May 10, 2011 09:46 GMT  ·  By

South America's Andes mountains are subjected to a very high risk of experiencing a massive earthquake, experts say. The magnitude of the tremor would make it about 10 times stronger than any other similar event that took place in the same area ever before.

The tremor risk should be shared with the millions of people living on and near the Andes mountain range, and who would be subjected directly to the effects of such a seismic event, where it to occur.

In a new study, experts took a closer look at an area located along the eastern flank of the Andes Mountains, where about 2 million people live. Called the Subandean maring, this location was originally thought capable of producing only a magnitude 7.5 earthquake.

But the investigation revealed that the margin could spawn tremors as intense as magnitude 8.9, which would be disastrous for the surrounding areas. Only an insignificant percentage of the buildings that would be affected by the tremor can withstand such a powerful event.

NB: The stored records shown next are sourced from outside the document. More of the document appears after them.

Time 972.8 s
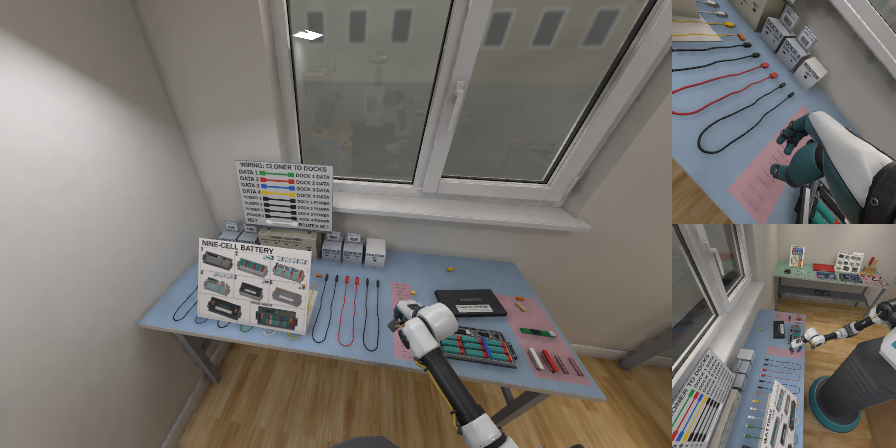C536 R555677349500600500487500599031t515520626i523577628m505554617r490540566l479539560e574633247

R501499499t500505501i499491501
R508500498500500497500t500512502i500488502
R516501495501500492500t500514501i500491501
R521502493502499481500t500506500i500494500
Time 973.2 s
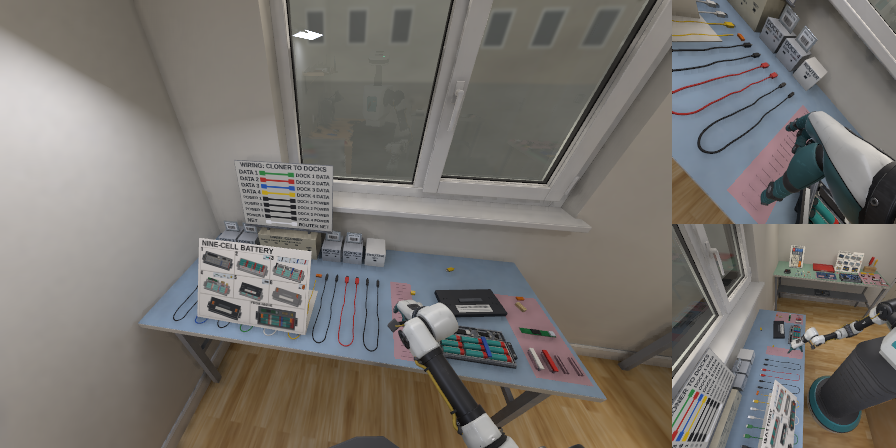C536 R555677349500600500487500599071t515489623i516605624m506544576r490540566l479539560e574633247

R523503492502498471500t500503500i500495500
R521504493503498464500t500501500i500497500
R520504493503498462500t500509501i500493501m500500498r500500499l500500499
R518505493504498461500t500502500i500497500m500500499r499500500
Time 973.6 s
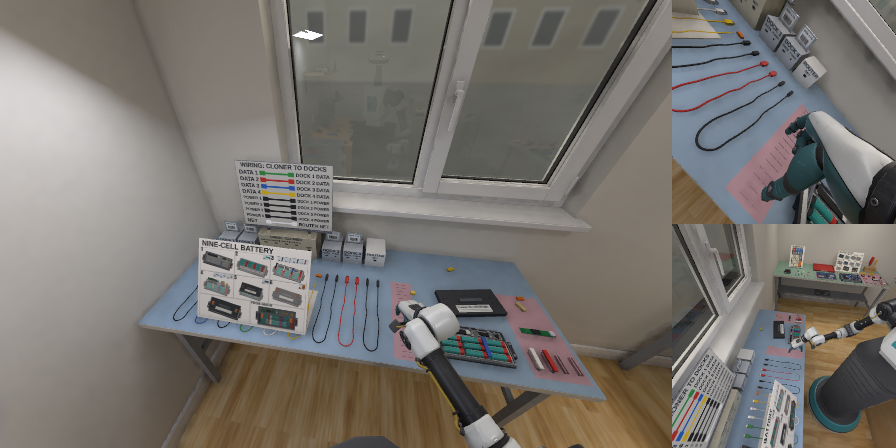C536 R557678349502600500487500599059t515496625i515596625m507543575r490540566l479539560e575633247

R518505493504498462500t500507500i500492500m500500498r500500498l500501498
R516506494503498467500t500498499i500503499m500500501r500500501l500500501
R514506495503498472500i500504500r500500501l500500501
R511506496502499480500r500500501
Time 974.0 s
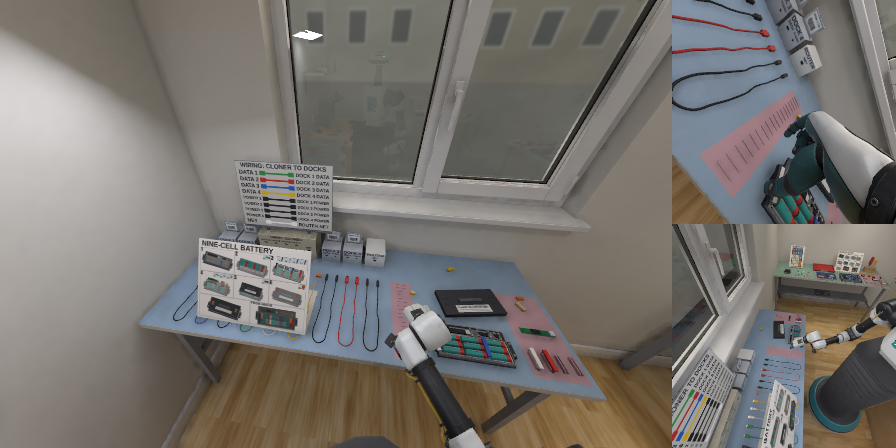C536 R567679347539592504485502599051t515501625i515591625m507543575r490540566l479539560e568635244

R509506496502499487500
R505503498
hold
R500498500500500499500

“If the entire fault below the Subandes were to rupture, you can get a lot of damage. It could be like a combination of the 2010 earthquake in Chile, which was very powerful, with the 2010 earthquake in Haiti, which hit a place with inadequate building standards,” says Benjamin Brooks.

The investigator, who holds an appointment as a researcher and a geodesist at the University of Hawaii in Honolulu, was part of a team that used Global Positioning System (GPS) data to conduct the investigation, Our Amazing Planet reports.

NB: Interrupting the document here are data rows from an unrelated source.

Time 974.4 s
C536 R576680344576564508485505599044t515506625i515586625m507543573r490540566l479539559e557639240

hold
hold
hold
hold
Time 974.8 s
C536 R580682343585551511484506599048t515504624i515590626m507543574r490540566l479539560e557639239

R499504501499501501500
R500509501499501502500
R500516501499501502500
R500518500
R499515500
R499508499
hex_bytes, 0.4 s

He and his team looked at how the Earth's surface moved around the Subandean margin over a period of time, and determined that the eastern segment of the margin may be locked in place. This was determined from satellite measurements of how much it moves annually.

The east-to-west segment of the plate moves 2 to 10 millimeters less per year than the rest of the margin, suggesting that it is blocked in place. This means that tension is now accumulating under the Nazca tectonic plate.

This plate grinds slowly against the South American plate, and the interactions between the two can produce earthquakes with magnitudes between 8.7 and 8.9, experts say.

“The city of Santa Cruz in Bolivia is at the central portion of this area, a major economic center. The oil industry is located there, as is a lot of farming. The shaking from a major earthquake in this area could also affect northern Argentina,” Brooks explains.

More details about the new investigation and the interactions developing between the two major plates are available in a paper published in the May 8 online issue of the top journal Nature Geoscience.